Turkey has just experienced a pivotal and tumultuous week, marking a clear fracture in the AKP-MHP regime. The wave of developments began in the early hours of March 19, when Istanbul Metropolitan Mayor and CHP presidential candidate Ekrem İmamoğlu was taken into custody during a pre-dawn raid on his home, accused of “corruption” and leading a “terrorist organization.” The incident sparked nationwide outrage.

Led primarily by university students, a swelling wave of protests against corruption, poverty, authoritarianism, and the erosion of the rule of law spread rapidly across all segments of society. Even traditionally conservative cities saw citizens pour into the streets in defiance of the regime.

The operation, reportedly launched following a phone call between President Erdoğan and former U.S. President Donald Trump, gave the impression that Washington had signaled its willingness to overlook democratic norms in favor of broader regional agreements. Steve Wilkoff, the pro-Israel U.S. Special Envoy for the Middle East, stated that the two leaders had a “remarkable and transformational” conversation and that “positive outcomes” were on the horizon.

Amid heightened political tension, it was announced that Turkish Foreign Minister Hakan Fidan would travel to Washington to give concrete form to the two leaders’ discussions—potentially laying the groundwork for a future Erdoğan-Trump summit. Analysts speculated that Trump might support Erdoğan’s vision for post-war Syria in exchange for allowing massive tourism developments in Gaza to benefit his family’s business interests.

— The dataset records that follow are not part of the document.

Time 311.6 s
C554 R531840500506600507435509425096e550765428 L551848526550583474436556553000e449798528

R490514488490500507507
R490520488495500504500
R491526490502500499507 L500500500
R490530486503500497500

While the political crisis unfolded, Turkey’s already fragile economy took a severe hit. The country’s credit default swap (CDS) rate and currency policy were shaken. The Central Bank was forced to sell $26 billion from its limited reserves in just three days and raise interest rates from 42% to 46%. Whether these developments signal the collapse of the regime or a transition into overt fascism remains uncertain.

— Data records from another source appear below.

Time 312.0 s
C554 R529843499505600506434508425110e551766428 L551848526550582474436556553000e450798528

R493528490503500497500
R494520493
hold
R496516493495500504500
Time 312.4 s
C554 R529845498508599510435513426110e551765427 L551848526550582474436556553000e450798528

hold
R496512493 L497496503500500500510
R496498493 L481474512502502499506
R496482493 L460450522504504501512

The events reached a critical point following Istanbul University’s controversial and unlawful annulment of İmamoğlu’s 35-year-old diploma. On March 19, İmamoğlu was detained as part of two separate investigations launched by the Istanbul Chief Public Prosecutor’s Office on charges of corruption and terrorism. In the corruption case, 100 individuals were detained, including Beylikdüzü Mayor Murat Çalık and several Istanbul Metropolitan Municipality (IMM) officials. In the terrorism-related investigation—allegedly linked to the “urban consensus” policy—six individuals, including Şişli Mayor Resul Ekrem Şahan and IMM Secretary General Mahir Polat, were also detained.

According to the prosecutor’s statement, İmamoğlu and the others had knowingly participated in the “urban consensus” effort to expand the PKK/KCK’s influence in metropolitan areas by shaping municipal council lists in the 2024 local elections, thus “aiding a terrorist organization.”

Just four hours after İmamoğlu’s detention, the Istanbul Stock Exchange plummeted, and the Turkish lira hit record lows against major currencies. The Euro rose by 5 TL in a single day, exceeding 45 TL for the first time. The dollar climbed to 41.12 TL, also setting a record.

Nacho Sanchez Amor, the European Parliament’s Rapporteur on Turkey, condemned the detentions, stating that the country was “rushing headlong into full authoritarianism.” Similarly, the Congress of Local and Regional Authorities of the Council of Europe, which includes Turkey, strongly condemned the arrest of Istanbul’s democratically elected mayor. However, these statements were not followed by concrete action. As with past incidents, the EU—preoccupied with the war in Ukraine and the refugee deal with Turkey—appeared willing to tolerate Ankara’s authoritarian trajectory.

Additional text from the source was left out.